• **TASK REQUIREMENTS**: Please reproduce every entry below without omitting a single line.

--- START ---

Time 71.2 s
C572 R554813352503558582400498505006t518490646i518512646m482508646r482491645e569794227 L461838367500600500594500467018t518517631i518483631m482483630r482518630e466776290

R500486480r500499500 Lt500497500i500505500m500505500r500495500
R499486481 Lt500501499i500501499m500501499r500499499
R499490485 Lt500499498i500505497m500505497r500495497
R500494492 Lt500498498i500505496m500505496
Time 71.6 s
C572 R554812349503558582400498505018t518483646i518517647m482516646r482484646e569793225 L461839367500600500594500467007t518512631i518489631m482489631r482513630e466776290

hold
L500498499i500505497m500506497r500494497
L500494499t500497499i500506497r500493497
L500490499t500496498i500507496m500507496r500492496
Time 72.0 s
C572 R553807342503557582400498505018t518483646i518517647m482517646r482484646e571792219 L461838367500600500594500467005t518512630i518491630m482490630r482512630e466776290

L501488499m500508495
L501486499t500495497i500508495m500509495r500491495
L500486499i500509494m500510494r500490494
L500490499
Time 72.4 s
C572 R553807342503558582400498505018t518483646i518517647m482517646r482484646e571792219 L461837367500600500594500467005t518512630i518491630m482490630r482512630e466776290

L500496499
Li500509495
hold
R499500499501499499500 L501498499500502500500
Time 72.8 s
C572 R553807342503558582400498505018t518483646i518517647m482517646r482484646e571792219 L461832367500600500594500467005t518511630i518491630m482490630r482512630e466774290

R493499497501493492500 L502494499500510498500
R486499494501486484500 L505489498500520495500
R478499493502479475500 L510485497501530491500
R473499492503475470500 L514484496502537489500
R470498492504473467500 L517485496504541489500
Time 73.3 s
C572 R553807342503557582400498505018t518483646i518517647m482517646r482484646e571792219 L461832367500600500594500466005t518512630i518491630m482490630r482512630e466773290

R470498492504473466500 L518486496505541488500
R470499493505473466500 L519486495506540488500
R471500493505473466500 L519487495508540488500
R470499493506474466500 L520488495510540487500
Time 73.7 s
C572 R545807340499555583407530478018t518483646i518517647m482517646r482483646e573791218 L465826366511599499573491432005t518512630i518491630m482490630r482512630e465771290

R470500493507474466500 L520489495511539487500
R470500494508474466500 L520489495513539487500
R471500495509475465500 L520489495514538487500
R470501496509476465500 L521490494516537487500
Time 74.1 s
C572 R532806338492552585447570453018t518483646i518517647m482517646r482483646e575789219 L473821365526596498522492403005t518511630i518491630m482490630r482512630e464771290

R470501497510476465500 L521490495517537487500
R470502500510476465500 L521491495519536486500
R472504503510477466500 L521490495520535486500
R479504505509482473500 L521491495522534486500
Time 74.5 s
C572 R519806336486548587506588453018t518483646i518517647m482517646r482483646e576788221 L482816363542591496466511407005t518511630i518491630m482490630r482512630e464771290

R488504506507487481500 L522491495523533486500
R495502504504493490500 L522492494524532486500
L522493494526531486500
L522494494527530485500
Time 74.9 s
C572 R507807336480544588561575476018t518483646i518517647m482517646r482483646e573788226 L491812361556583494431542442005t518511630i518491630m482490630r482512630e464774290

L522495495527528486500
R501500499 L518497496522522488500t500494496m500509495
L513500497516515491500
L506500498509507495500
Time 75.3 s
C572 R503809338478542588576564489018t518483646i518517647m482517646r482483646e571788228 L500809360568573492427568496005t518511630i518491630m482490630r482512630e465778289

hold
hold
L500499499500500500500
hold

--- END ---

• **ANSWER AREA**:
Time 71.2 s
C572 R554813352503558582400498505006t518490646i518512646m482508646r482491645e569794227 L461838367500600500594500467018t518517631i518483631m482483630r482518630e466776290

R500486480r500499500 Lt500497500i500505500m500505500r500495500
R499486481 Lt500501499i500501499m500501499r500499499
R499490485 Lt500499498i500505497m500505497r500495497
R500494492 Lt500498498i500505496m500505496
Time 71.6 s
C572 R554812349503558582400498505018t518483646i518517647m482516646r482484646e569793225 L461839367500600500594500467007t518512631i518489631m482489631r482513630e466776290

hold
L500498499i500505497m500506497r500494497
L500494499t500497499i500506497r500493497
L500490499t500496498i500507496m500507496r500492496
Time 72.0 s
C572 R553807342503557582400498505018t518483646i518517647m482517646r482484646e571792219 L461838367500600500594500467005t518512630i518491630m482490630r482512630e466776290

L501488499m500508495
L501486499t500495497i500508495m500509495r500491495
L500486499i500509494m500510494r500490494
L500490499
Time 72.4 s
C572 R553807342503558582400498505018t518483646i518517647m482517646r482484646e571792219 L461837367500600500594500467005t518512630i518491630m482490630r482512630e466776290

L500496499
Li500509495
hold
R499500499501499499500 L501498499500502500500
Time 72.8 s
C572 R553807342503558582400498505018t518483646i518517647m482517646r482484646e571792219 L461832367500600500594500467005t518511630i518491630m482490630r482512630e466774290

R493499497501493492500 L502494499500510498500
R486499494501486484500 L505489498500520495500
R478499493502479475500 L510485497501530491500
R473499492503475470500 L514484496502537489500
R470498492504473467500 L517485496504541489500
Time 73.3 s
C572 R553807342503557582400498505018t518483646i518517647m482517646r482484646e571792219 L461832367500600500594500466005t518512630i518491630m482490630r482512630e466773290

R470498492504473466500 L518486496505541488500
R470499493505473466500 L519486495506540488500
R471500493505473466500 L519487495508540488500
R470499493506474466500 L520488495510540487500
Time 73.7 s
C572 R545807340499555583407530478018t518483646i518517647m482517646r482483646e573791218 L465826366511599499573491432005t518512630i518491630m482490630r482512630e465771290

R470500493507474466500 L520489495511539487500
R470500494508474466500 L520489495513539487500
R471500495509475465500 L520489495514538487500
R470501496509476465500 L521490494516537487500
Time 74.1 s
C572 R532806338492552585447570453018t518483646i518517647m482517646r482483646e575789219 L473821365526596498522492403005t518511630i518491630m482490630r482512630e464771290

R470501497510476465500 L521490495517537487500
R470502500510476465500 L521491495519536486500
R472504503510477466500 L521490495520535486500
R479504505509482473500 L521491495522534486500
Time 74.5 s
C572 R519806336486548587506588453018t518483646i518517647m482517646r482483646e576788221 L482816363542591496466511407005t518511630i518491630m482490630r482512630e464771290

R488504506507487481500 L522491495523533486500
R495502504504493490500 L522492494524532486500
L522493494526531486500
L522494494527530485500
Time 74.9 s
C572 R507807336480544588561575476018t518483646i518517647m482517646r482483646e573788226 L491812361556583494431542442005t518511630i518491630m482490630r482512630e464774290

L522495495527528486500
R501500499 L518497496522522488500t500494496m500509495
L513500497516515491500
L506500498509507495500
Time 75.3 s
C572 R503809338478542588576564489018t518483646i518517647m482517646r482483646e571788228 L500809360568573492427568496005t518511630i518491630m482490630r482512630e465778289

hold
hold
L500499499500500500500
hold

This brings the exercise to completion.